Asymptotic low-temperature behavior of two-dimensional RP$^{N-1}$ models

TL;DR

This study explores the low-temperature critical behavior of 2D RP^{N-1} models, revealing a new universality class distinct from the O(N) models through large-scale simulations for N=3 and N=4.

Contribution

It demonstrates the existence of a new universality class for 2D RP^{N-1} models, different from the well-known O(N) universality class, based on extensive numerical simulations.

Findings

All models studied share the same finite-size scaling behavior.

The FSS curves differ from those of the 2D O(3) sigma model.

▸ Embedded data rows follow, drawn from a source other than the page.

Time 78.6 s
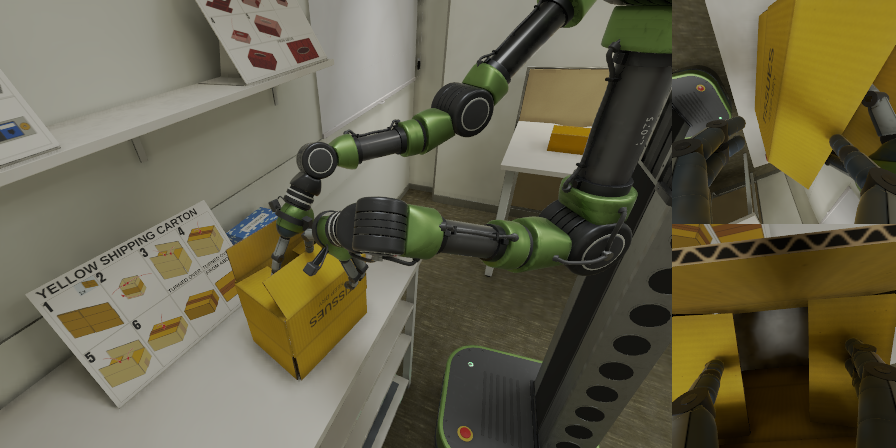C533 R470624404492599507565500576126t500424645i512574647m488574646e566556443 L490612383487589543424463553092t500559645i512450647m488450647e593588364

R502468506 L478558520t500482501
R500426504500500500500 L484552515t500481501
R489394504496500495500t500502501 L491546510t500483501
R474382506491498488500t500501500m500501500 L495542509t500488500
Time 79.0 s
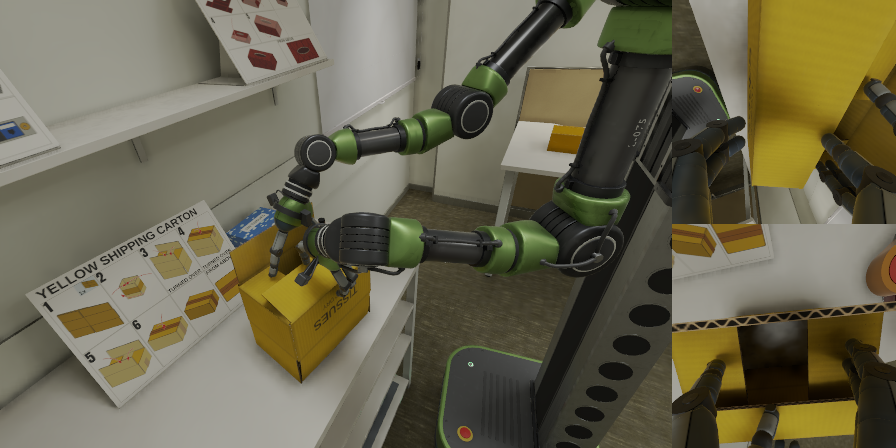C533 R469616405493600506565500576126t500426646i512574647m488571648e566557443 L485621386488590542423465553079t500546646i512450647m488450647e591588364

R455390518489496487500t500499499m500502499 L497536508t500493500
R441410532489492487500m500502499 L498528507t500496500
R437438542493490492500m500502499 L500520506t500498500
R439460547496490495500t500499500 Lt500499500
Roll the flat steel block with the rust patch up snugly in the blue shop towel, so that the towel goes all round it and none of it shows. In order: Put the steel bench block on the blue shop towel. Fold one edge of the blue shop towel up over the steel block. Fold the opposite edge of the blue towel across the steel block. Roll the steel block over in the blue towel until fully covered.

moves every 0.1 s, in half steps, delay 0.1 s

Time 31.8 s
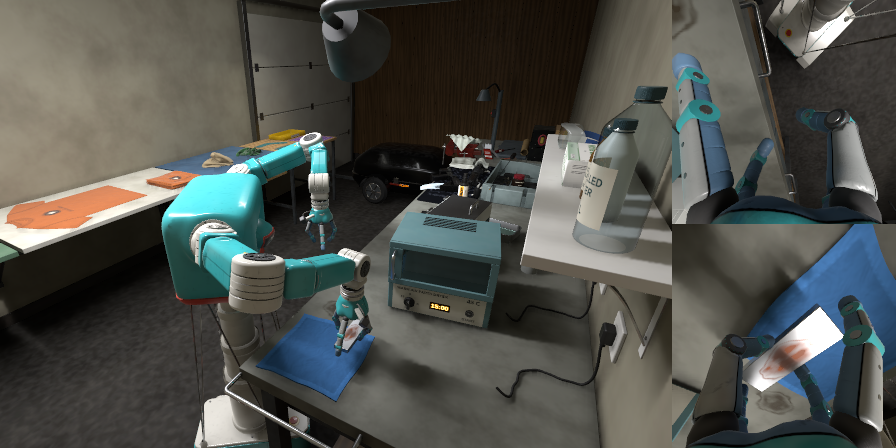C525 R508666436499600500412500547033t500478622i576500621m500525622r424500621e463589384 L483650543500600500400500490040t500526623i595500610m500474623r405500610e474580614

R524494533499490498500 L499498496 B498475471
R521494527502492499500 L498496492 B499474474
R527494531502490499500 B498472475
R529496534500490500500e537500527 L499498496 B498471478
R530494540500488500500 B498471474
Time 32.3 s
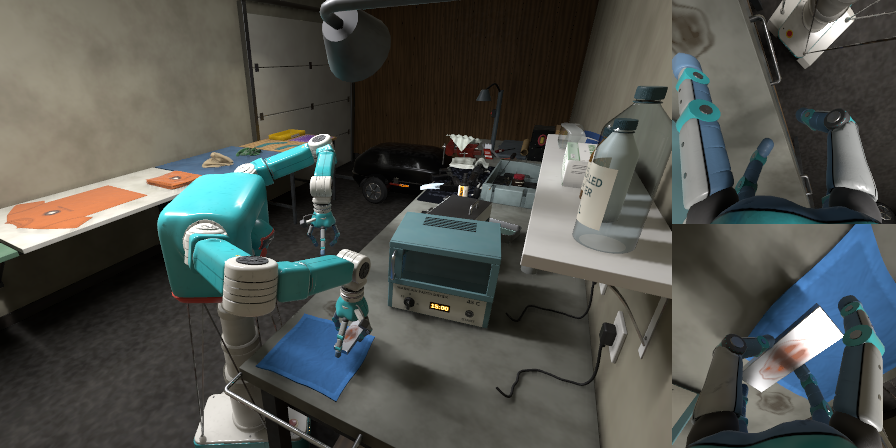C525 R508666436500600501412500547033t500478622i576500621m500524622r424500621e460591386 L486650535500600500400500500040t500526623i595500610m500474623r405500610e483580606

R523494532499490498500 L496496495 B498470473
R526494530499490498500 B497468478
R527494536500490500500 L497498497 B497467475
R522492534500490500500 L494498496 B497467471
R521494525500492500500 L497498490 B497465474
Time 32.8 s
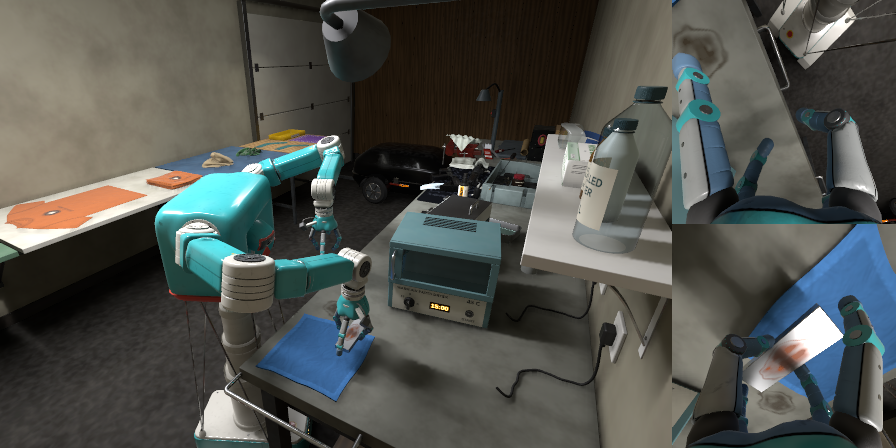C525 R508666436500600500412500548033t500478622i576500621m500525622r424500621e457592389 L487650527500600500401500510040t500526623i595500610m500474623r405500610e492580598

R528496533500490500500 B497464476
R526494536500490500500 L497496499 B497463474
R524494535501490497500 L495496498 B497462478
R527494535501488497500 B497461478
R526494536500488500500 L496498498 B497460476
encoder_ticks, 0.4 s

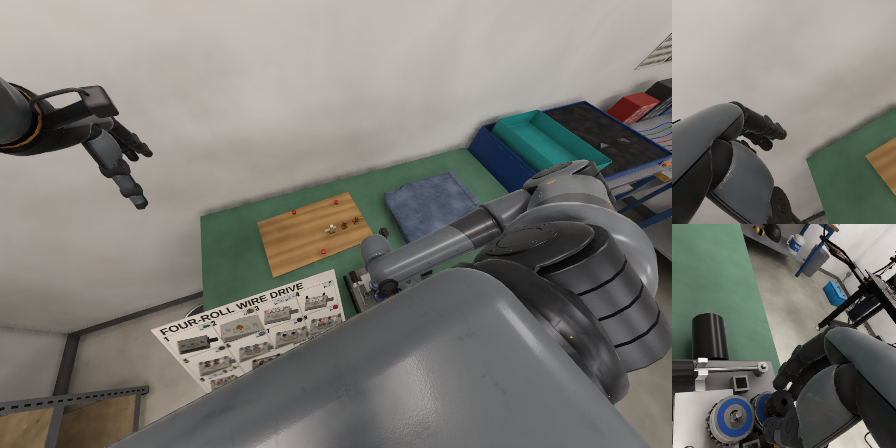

Results support a distinct RP^{N-1} universality class for N=3 and N=4.

Abstract

We investigate the low-temperature behavior of two-dimensional (2D) RP$^{N-1}$ models, characterized by a global O($N$) symmetry and a local ${\mathbb Z}_2$ symmetry. For $N=3$ we perform large-scale simulations of four different 2D lattice models: two standard lattice models and two different constrained models. We also consider a constrained mixed O(3)-RP$^2$ model for values of the parameters such that vector correlations are always disordered. We find that all these models show the same finite-size scaling (FSS) behavior, and therefore belong to the same universality class. However, these FSS curves differ from those computed in the 2D O(3) $\sigma$ model, suggesting the existence of a distinct 2D RP$^2$ universality class. We also performed simulations for $N=4$, and the corresponding FSS results also support the existence of an RP$^3$ universality class, different from the O(4) one.